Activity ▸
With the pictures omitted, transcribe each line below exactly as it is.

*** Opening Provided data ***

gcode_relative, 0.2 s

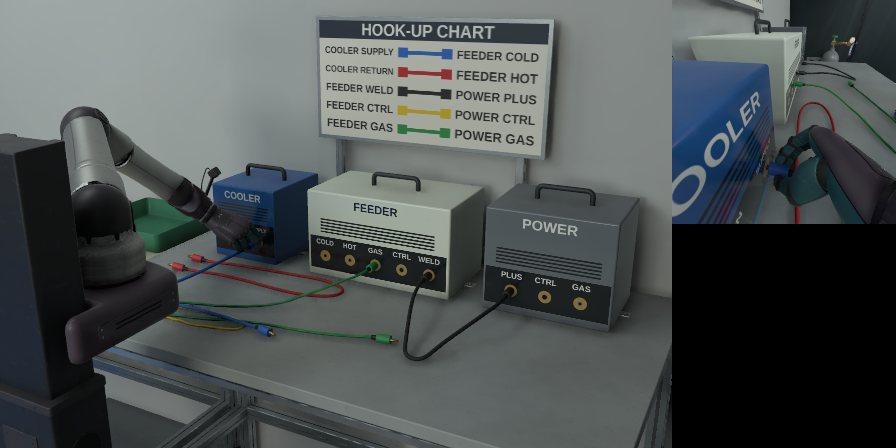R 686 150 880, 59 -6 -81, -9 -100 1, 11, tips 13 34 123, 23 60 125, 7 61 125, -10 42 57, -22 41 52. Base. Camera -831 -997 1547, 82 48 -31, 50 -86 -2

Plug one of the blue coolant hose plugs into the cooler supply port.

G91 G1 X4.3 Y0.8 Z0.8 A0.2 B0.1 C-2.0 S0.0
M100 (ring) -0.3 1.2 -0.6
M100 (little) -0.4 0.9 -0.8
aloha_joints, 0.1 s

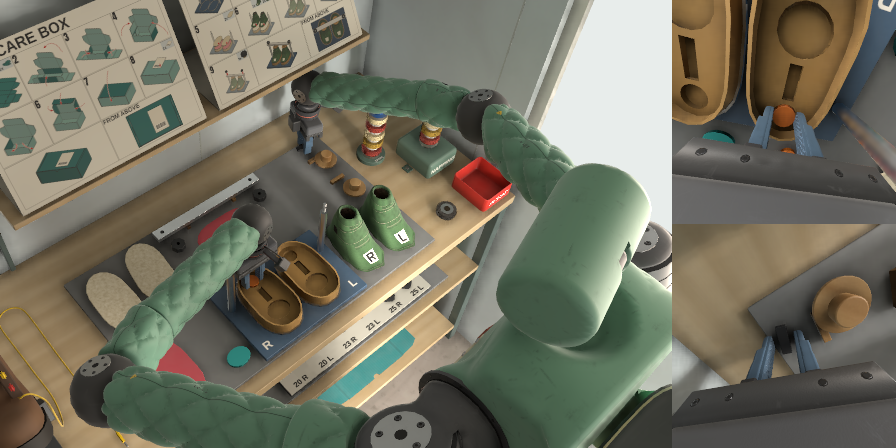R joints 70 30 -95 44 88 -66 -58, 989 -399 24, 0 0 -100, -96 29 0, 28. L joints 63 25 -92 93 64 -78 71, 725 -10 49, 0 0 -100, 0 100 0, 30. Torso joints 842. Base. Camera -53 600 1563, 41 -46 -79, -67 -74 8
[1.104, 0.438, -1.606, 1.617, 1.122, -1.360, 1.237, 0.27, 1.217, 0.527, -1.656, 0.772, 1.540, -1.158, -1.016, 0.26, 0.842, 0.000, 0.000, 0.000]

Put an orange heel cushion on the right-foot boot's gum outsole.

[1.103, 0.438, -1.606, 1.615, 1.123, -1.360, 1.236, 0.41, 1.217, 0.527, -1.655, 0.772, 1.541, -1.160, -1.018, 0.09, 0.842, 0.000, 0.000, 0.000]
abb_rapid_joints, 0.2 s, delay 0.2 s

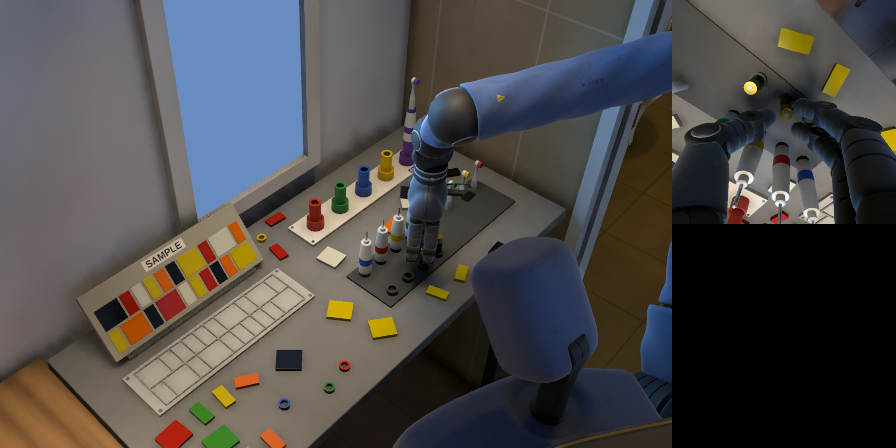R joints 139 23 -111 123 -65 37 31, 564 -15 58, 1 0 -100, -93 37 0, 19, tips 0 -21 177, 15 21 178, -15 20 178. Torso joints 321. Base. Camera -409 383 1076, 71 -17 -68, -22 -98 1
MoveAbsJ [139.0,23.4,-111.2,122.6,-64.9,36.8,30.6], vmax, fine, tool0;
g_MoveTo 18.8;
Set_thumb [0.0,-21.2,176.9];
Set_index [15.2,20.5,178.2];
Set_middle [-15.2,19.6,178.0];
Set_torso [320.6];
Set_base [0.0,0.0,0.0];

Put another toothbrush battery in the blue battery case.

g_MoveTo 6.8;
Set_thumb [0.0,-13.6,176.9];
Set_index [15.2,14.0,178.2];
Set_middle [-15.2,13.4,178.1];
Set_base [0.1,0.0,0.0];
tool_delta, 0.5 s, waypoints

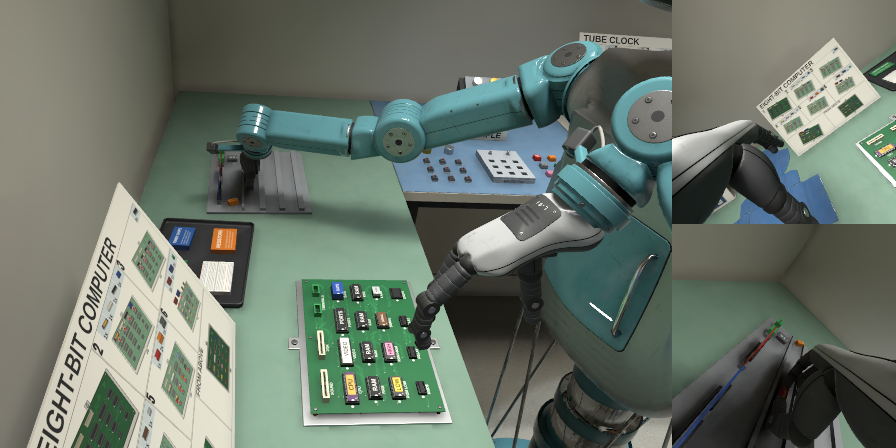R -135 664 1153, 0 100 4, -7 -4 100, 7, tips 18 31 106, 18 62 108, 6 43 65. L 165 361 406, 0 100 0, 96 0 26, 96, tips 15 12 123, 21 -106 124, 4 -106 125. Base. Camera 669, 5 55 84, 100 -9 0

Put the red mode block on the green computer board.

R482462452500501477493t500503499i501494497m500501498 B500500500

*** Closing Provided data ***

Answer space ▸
gcode_relative, 0.2 s

R 686 150 880, 59 -6 -81, -9 -100 1, 11, tips 13 34 123, 23 60 125, 7 61 125, -10 42 57, -22 41 52. Base. Camera -831 -997 1547, 82 48 -31, 50 -86 -2

Plug one of the blue coolant hose plugs into the cooler supply port.

G91 G1 X4.3 Y0.8 Z0.8 A0.2 B0.1 C-2.0 S0.0
M100 (ring) -0.3 1.2 -0.6
M100 (little) -0.4 0.9 -0.8
aloha_joints, 0.1 s

R joints 70 30 -95 44 88 -66 -58, 989 -399 24, 0 0 -100, -96 29 0, 28. L joints 63 25 -92 93 64 -78 71, 725 -10 49, 0 0 -100, 0 100 0, 30. Torso joints 842. Base. Camera -53 600 1563, 41 -46 -79, -67 -74 8
[1.104, 0.438, -1.606, 1.617, 1.122, -1.360, 1.237, 0.27, 1.217, 0.527, -1.656, 0.772, 1.540, -1.158, -1.016, 0.26, 0.842, 0.000, 0.000, 0.000]

Put an orange heel cushion on the right-foot boot's gum outsole.

[1.103, 0.438, -1.606, 1.615, 1.123, -1.360, 1.236, 0.41, 1.217, 0.527, -1.655, 0.772, 1.541, -1.160, -1.018, 0.09, 0.842, 0.000, 0.000, 0.000]
abb_rapid_joints, 0.2 s, delay 0.2 s

R joints 139 23 -111 123 -65 37 31, 564 -15 58, 1 0 -100, -93 37 0, 19, tips 0 -21 177, 15 21 178, -15 20 178. Torso joints 321. Base. Camera -409 383 1076, 71 -17 -68, -22 -98 1
MoveAbsJ [139.0,23.4,-111.2,122.6,-64.9,36.8,30.6], vmax, fine, tool0;
g_MoveTo 18.8;
Set_thumb [0.0,-21.2,176.9];
Set_index [15.2,20.5,178.2];
Set_middle [-15.2,19.6,178.0];
Set_torso [320.6];
Set_base [0.0,0.0,0.0];

Put another toothbrush battery in the blue battery case.

g_MoveTo 6.8;
Set_thumb [0.0,-13.6,176.9];
Set_index [15.2,14.0,178.2];
Set_middle [-15.2,13.4,178.1];
Set_base [0.1,0.0,0.0];
tool_delta, 0.5 s, waypoints

R -135 664 1153, 0 100 4, -7 -4 100, 7, tips 18 31 106, 18 62 108, 6 43 65. L 165 361 406, 0 100 0, 96 0 26, 96, tips 15 12 123, 21 -106 124, 4 -106 125. Base. Camera 669, 5 55 84, 100 -9 0

Put the red mode block on the green computer board.

R482462452500501477493t500503499i501494497m500501498 B500500500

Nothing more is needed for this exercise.